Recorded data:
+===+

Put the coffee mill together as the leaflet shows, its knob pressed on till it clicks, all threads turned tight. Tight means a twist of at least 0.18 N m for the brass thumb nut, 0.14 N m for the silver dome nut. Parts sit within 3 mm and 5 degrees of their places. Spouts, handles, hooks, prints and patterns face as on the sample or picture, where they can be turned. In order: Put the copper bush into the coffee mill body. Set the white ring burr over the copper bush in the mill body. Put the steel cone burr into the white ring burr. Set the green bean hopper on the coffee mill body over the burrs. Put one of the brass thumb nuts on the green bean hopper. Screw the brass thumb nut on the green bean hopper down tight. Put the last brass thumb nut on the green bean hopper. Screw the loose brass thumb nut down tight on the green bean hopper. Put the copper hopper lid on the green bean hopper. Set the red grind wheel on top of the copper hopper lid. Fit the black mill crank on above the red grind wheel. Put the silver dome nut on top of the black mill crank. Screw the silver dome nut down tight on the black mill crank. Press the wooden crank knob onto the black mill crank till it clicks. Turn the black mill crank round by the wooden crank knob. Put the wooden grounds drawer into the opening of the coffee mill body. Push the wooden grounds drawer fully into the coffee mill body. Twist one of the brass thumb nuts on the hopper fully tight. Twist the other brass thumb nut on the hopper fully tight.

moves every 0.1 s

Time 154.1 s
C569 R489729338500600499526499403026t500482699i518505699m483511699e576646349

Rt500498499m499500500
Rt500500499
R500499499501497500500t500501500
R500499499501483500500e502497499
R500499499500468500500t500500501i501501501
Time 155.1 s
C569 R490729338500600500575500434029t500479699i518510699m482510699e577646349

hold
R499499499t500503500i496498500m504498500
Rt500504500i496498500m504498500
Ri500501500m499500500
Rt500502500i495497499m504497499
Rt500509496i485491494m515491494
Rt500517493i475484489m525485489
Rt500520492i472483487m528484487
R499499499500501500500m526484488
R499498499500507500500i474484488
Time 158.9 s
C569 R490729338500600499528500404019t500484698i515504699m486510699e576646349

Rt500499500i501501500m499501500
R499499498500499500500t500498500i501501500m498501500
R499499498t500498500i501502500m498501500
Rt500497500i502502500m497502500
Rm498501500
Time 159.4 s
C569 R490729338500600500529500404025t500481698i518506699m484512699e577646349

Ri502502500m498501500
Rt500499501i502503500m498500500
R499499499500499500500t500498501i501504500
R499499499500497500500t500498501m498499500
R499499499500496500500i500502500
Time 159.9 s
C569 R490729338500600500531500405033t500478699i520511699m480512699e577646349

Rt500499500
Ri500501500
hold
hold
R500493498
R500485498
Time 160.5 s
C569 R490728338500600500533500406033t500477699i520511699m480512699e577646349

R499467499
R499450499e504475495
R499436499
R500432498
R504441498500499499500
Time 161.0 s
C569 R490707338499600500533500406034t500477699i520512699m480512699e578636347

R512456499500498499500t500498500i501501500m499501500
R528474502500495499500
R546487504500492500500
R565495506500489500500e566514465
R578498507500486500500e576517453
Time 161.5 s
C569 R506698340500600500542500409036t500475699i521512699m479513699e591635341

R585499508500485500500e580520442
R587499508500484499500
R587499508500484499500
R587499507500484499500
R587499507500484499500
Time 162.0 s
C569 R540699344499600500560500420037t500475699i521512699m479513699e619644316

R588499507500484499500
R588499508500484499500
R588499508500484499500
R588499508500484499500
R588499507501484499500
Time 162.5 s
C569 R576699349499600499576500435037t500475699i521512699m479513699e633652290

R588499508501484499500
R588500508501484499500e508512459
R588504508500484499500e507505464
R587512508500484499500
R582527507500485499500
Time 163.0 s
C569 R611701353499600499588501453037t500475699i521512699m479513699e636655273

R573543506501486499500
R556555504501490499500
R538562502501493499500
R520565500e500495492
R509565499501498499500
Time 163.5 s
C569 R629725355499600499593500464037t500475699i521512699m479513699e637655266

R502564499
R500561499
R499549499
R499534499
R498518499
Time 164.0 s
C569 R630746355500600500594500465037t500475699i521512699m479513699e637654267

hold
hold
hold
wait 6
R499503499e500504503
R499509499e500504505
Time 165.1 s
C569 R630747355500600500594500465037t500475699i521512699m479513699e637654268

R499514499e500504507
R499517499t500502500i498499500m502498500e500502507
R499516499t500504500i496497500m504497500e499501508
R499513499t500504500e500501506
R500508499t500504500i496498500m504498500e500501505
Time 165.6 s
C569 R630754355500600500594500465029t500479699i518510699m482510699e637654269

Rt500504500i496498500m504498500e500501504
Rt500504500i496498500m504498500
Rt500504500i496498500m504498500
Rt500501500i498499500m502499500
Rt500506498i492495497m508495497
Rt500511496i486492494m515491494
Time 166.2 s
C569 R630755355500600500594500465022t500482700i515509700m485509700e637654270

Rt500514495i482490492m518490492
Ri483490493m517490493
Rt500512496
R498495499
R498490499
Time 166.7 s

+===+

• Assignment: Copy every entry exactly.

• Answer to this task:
Put the coffee mill together as the leaflet shows, its knob pressed on till it clicks, all threads turned tight. Tight means a twist of at least 0.18 N m for the brass thumb nut, 0.14 N m for the silver dome nut. Parts sit within 3 mm and 5 degrees of their places. Spouts, handles, hooks, prints and patterns face as on the sample or picture, where they can be turned. In order: Put the copper bush into the coffee mill body. Set the white ring burr over the copper bush in the mill body. Put the steel cone burr into the white ring burr. Set the green bean hopper on the coffee mill body over the burrs. Put one of the brass thumb nuts on the green bean hopper. Screw the brass thumb nut on the green bean hopper down tight. Put the last brass thumb nut on the green bean hopper. Screw the loose brass thumb nut down tight on the green bean hopper. Put the copper hopper lid on the green bean hopper. Set the red grind wheel on top of the copper hopper lid. Fit the black mill crank on above the red grind wheel. Put the silver dome nut on top of the black mill crank. Screw the silver dome nut down tight on the black mill crank. Press the wooden crank knob onto the black mill crank till it clicks. Turn the black mill crank round by the wooden crank knob. Put the wooden grounds drawer into the opening of the coffee mill body. Push the wooden grounds drawer fully into the coffee mill body. Twist one of the brass thumb nuts on the hopper fully tight. Twist the other brass thumb nut on the hopper fully tight.

moves every 0.1 s

Time 154.1 s
C569 R489729338500600499526499403026t500482699i518505699m483511699e576646349

Rt500498499m499500500
Rt500500499
R500499499501497500500t500501500
R500499499501483500500e502497499
R500499499500468500500t500500501i501501501
Time 155.1 s
C569 R490729338500600500575500434029t500479699i518510699m482510699e577646349

hold
R499499499t500503500i496498500m504498500
Rt500504500i496498500m504498500
Ri500501500m499500500
Rt500502500i495497499m504497499
Rt500509496i485491494m515491494
Rt500517493i475484489m525485489
Rt500520492i472483487m528484487
R499499499500501500500m526484488
R499498499500507500500i474484488
Time 158.9 s
C569 R490729338500600499528500404019t500484698i515504699m486510699e576646349

Rt500499500i501501500m499501500
R499499498500499500500t500498500i501501500m498501500
R499499498t500498500i501502500m498501500
Rt500497500i502502500m497502500
Rm498501500
Time 159.4 s
C569 R490729338500600500529500404025t500481698i518506699m484512699e577646349

Ri502502500m498501500
Rt500499501i502503500m498500500
R499499499500499500500t500498501i501504500
R499499499500497500500t500498501m498499500
R499499499500496500500i500502500
Time 159.9 s
C569 R490729338500600500531500405033t500478699i520511699m480512699e577646349

Rt500499500
Ri500501500
hold
hold
R500493498
R500485498
Time 160.5 s
C569 R490728338500600500533500406033t500477699i520511699m480512699e577646349

R499467499
R499450499e504475495
R499436499
R500432498
R504441498500499499500
Time 161.0 s
C569 R490707338499600500533500406034t500477699i520512699m480512699e578636347

R512456499500498499500t500498500i501501500m499501500
R528474502500495499500
R546487504500492500500
R565495506500489500500e566514465
R578498507500486500500e576517453
Time 161.5 s
C569 R506698340500600500542500409036t500475699i521512699m479513699e591635341

R585499508500485500500e580520442
R587499508500484499500
R587499508500484499500
R587499507500484499500
R587499507500484499500
Time 162.0 s
C569 R540699344499600500560500420037t500475699i521512699m479513699e619644316

R588499507500484499500
R588499508500484499500
R588499508500484499500
R588499508500484499500
R588499507501484499500
Time 162.5 s
C569 R576699349499600499576500435037t500475699i521512699m479513699e633652290

R588499508501484499500
R588500508501484499500e508512459
R588504508500484499500e507505464
R587512508500484499500
R582527507500485499500
Time 163.0 s
C569 R611701353499600499588501453037t500475699i521512699m479513699e636655273

R573543506501486499500
R556555504501490499500
R538562502501493499500
R520565500e500495492
R509565499501498499500
Time 163.5 s
C569 R629725355499600499593500464037t500475699i521512699m479513699e637655266

R502564499
R500561499
R499549499
R499534499
R498518499
Time 164.0 s
C569 R630746355500600500594500465037t500475699i521512699m479513699e637654267

hold
hold
hold
wait 6
R499503499e500504503
R499509499e500504505
Time 165.1 s
C569 R630747355500600500594500465037t500475699i521512699m479513699e637654268

R499514499e500504507
R499517499t500502500i498499500m502498500e500502507
R499516499t500504500i496497500m504497500e499501508
R499513499t500504500e500501506
R500508499t500504500i496498500m504498500e500501505
Time 165.6 s
C569 R630754355500600500594500465029t500479699i518510699m482510699e637654269

Rt500504500i496498500m504498500e500501504
Rt500504500i496498500m504498500
Rt500504500i496498500m504498500
Rt500501500i498499500m502499500
Rt500506498i492495497m508495497
Rt500511496i486492494m515491494
Time 166.2 s
C569 R630755355500600500594500465022t500482700i515509700m485509700e637654270

Rt500514495i482490492m518490492
Ri483490493m517490493
Rt500512496
R498495499
R498490499
Time 166.7 s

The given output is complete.